Lacrimogeni e idranti contro pietre. Poliziotti in tenuta antisommossa contro disperati costretti a contendersi perfino una bottiglia d’acqua ma proprio per questo decisi a tutto pur di lasciare l’isola di Lesbo.

La rivolta era nell’aria e non poteva essere altrimenti. Dopo la quarta notte passata dormendo all’aperto, senza potersi lavare e mangiando quello che hanno potuto rimediare grazie agli sforzi delle ong, i profughi dell’ex campo di Moria ieri si sono scontrati duramente con la polizia. Sui cartelli innalzati dai manifestanti le parole d’ordine che hanno scandito la protesta e che non avrebbero potuto essere più chiare: «Libertà» e «Vogliamo lasciare Moria». Il sogno di lasciarsi alle spalle l’isola diventata ormai una prigione – e per molti di coloro che ieri si sono scontrati con la polizia lo è ormai da anni – per essere trasferiti sulla terraferma.

La stessa richiesta – il trasferimento dei profughi sulla terraferma – avanzata anche dal segretario generale dell’Onu Antonio Guterres. E’ chiedere troppo? Sì per il governo di Atene, deciso a non cedere a quella che è solo una necessità dei profughi ma incapace di gestire la mole di richieste di asilo così come non è stato capace di approntare un piano per fronteggiare l’emergenza coronavirus nei campi. Unica soluzione proposta: il prolungamento all’infinito del lockdown accompagnato da una forte limitazione della possibilità per i profughi di muoversi. Da qui la voglia di libertà dei manifestanti.

Ieri intanto sono cominciati i lavori per realizzare il nuovo campo profughi che sorgerà in un’area recintata non distante dal porto.
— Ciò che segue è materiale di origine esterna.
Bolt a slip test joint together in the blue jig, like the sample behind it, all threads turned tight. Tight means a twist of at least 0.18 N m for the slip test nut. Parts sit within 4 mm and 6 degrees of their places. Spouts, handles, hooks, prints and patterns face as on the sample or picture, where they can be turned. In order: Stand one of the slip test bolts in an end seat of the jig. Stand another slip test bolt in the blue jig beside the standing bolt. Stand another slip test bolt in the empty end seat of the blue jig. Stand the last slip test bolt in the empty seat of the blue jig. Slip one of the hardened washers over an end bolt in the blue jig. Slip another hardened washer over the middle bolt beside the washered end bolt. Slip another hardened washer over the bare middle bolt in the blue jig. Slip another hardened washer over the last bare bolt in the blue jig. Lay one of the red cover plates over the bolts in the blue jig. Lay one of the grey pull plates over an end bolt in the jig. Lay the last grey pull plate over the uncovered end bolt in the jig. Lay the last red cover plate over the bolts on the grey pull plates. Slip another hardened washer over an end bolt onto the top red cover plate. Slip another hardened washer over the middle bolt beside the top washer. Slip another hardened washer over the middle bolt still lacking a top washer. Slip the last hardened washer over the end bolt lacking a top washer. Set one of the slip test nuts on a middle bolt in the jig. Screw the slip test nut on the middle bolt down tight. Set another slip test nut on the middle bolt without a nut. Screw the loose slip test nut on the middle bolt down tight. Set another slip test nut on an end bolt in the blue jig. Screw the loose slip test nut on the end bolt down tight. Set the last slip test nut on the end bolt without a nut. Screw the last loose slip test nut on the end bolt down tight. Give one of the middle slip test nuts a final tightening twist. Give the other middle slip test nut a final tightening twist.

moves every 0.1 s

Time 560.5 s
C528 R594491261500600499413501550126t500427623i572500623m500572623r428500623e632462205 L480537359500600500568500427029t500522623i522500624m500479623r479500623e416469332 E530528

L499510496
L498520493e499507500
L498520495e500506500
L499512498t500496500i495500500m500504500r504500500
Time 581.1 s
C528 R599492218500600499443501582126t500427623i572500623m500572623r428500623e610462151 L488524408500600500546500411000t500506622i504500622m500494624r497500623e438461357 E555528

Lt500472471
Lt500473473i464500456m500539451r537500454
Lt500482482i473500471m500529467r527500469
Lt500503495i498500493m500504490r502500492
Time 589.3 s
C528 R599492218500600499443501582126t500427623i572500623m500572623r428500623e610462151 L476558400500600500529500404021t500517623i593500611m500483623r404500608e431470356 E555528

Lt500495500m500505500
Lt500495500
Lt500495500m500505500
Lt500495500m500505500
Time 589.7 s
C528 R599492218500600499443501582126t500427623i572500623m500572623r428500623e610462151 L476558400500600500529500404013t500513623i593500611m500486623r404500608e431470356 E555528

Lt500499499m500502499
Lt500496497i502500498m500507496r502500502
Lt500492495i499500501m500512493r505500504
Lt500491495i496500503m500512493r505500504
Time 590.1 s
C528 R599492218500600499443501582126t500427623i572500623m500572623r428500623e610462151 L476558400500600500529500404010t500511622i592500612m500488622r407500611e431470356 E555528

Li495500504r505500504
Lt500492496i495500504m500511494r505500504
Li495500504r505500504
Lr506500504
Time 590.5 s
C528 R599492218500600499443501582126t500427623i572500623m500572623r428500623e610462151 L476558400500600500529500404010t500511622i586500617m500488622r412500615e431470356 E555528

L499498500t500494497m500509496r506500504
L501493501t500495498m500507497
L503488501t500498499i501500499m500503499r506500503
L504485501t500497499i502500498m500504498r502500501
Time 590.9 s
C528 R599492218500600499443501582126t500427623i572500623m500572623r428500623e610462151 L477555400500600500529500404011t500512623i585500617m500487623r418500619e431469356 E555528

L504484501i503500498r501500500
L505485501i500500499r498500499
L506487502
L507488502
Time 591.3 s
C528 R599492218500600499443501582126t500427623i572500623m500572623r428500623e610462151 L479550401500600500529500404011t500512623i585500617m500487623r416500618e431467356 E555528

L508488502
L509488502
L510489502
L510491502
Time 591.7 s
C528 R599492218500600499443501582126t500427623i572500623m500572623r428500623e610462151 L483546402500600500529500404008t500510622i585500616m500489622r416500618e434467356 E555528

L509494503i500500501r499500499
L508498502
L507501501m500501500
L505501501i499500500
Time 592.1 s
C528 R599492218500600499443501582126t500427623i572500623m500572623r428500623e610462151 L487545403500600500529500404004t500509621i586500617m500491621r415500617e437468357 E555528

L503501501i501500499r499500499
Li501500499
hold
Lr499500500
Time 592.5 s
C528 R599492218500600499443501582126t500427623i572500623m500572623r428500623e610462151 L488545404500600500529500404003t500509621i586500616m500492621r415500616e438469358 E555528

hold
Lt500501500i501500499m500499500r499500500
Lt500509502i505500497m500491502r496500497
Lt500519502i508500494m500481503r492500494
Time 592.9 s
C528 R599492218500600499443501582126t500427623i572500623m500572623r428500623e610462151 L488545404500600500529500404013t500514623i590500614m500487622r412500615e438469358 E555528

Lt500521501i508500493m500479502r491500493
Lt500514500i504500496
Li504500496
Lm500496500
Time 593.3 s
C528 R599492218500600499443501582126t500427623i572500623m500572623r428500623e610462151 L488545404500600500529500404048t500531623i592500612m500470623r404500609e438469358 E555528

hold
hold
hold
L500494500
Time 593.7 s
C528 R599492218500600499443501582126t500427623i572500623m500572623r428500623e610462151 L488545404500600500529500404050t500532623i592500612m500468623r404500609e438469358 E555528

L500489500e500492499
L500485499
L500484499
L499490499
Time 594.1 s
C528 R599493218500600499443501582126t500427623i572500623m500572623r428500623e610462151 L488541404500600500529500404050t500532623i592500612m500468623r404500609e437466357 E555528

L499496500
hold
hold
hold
Atene aveva promesso che Moria non sarebbe stata riaperta, ma nonostante nei giorni scorsi l’Unione europea abbia promesso finanziamenti per evitare che il nuovo campo si trasformi in un altro inferno per migliaia di uomini, donne e bambini, nulla garantisce che possano ripetersi gli errori visti in passato.

Con più di undicimila persone in strada, tra le quali migliaia di bambini, per adesso verranno allestiti soli tremila posti. «Sarà data priorità alle famiglie, con tende per sei persone. Il processo di ricollocazione comincia oggi», ha assicurato un portavoce del ministero dell’Immigrazione.

Unica nota positiva è l’apertura fatta dai dieci Paesi che hanno accettato di farsi carico dei 400 minori non accompagnati che si trovavano a Moria. I bambini verranno trasferiti in Francia, Germania, Olanda, Belgio, Finlandia Lussemburgo, Slovenia, Croazia, Portogallo e Svizzera (che non fa parte dell’Ue). Un primo passo importante, ma del tutto insufficiente a far fronte all’emergenza. Che l’Unione europea dovrebbe fare di più lo ha detto anche Olaf Scholz, vicecancelliere e ministro della Finanze tedesco, per il quale la disponibilità ad accogliere profughi dalla Grecia arrivata finora dagli Stati membri «non è all’altezza delle necessità». Germania inclusa, che secondo Scholz «deve dichiarasi pronta ad accogliere più richiedenti asilo da Lesbo».

Il primo a rispondere è stato il cancelliere austriaco Sebastian Kurz, con parole che però vanno in tutt’altra direzione rispetto a quella auspicata da Scholz: l’Austria non accoglierà gli sfollati di Moria, ha detto infatti il leader del Partito Popolare. «Rischiamo di commettere gli stessi errori fatti nel 2015», ha spiegato. Una posizione in contrasto da quella espressa dai verdi, suoi partner di governo, ma che invece rischia di diventare la linea lungo la quale si attesterà la maggior parte degli Stati membri.